But The Explorers
Soon Found That Although The Pirogue Was To Be Left Behind,
The Way Was Too Difficult For A Portage Even For Canoes.
The Journal Says:
-
"We found great difficulty and some danger in even ascending
the creek thus far, in consequence of the rapids and rocks
of the channel of the creek, which just above where we brought
the canoes has a fall of five feet, with high steep bluffs beyond it.
We were very fortunate in finding, just below Portage Creek,
a cottonwood tree about twenty-two inches in diameter, large enough
to make the carriage-wheels.
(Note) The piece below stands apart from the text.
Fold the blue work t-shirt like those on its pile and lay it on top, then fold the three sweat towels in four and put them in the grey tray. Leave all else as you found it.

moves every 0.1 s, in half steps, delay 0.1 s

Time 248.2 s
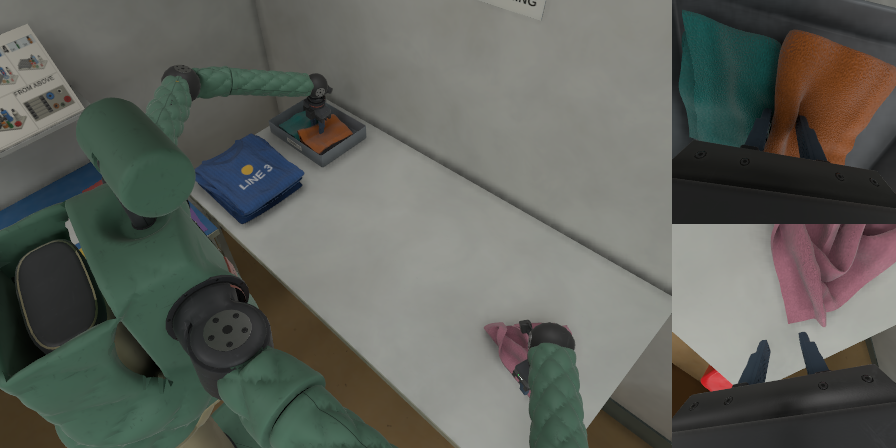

It was, perhaps, the only one of the same
size within twenty miles; and the cottonwood which we are obliged
to employ in the other parts of the work is extremely soft and brittle.
The mast of the white pirogue, which we mean to leave behind,
supplied us with two axle-trees.
"There are vast quantities of buffalo feeding on the plains or watering
in the river, which is also strewed with the floating carcasses and limbs
of these animals. They go in large herds to water about the falls,
and as all the passages to the river near that place are narrow and steep,
the foremost are pressed into the river by the impatience of those behind.
In this way we have seen ten or a dozen disappear over the falls in a
few minutes. They afford excellent food for the wolves, bears, and birds
of prey; which circumstance may account for the reluctance of the bears
to yield their dominion over the neighborhood.